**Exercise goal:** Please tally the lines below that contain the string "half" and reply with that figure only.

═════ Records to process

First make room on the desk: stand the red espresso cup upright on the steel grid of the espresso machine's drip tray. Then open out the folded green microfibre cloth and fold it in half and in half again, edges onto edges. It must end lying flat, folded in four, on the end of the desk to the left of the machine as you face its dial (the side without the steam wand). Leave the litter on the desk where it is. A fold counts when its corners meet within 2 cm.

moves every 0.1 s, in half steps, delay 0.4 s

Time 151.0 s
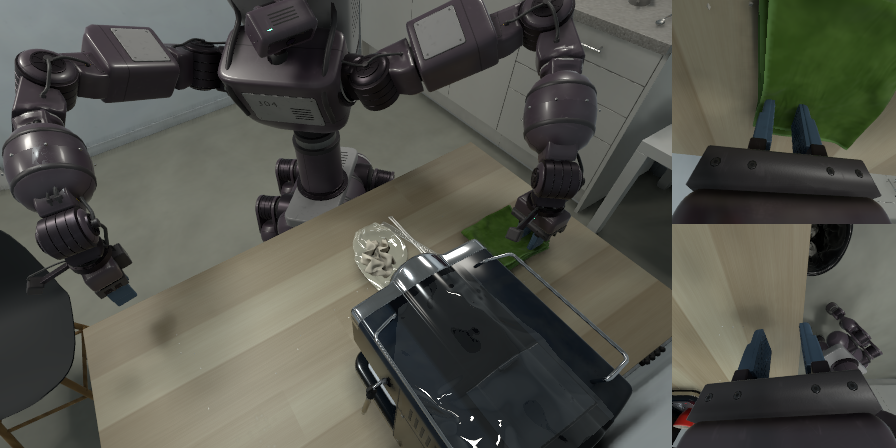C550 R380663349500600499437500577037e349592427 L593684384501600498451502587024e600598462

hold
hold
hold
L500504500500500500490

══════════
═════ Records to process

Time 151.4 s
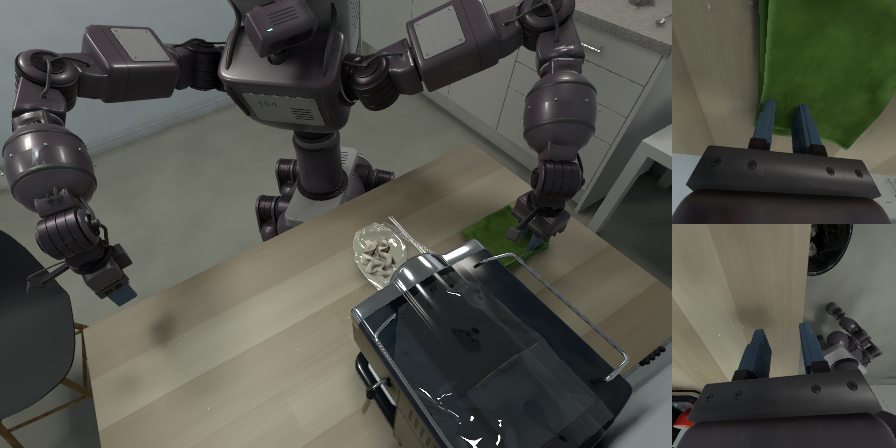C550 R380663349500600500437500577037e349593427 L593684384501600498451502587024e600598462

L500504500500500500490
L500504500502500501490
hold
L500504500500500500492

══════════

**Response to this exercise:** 2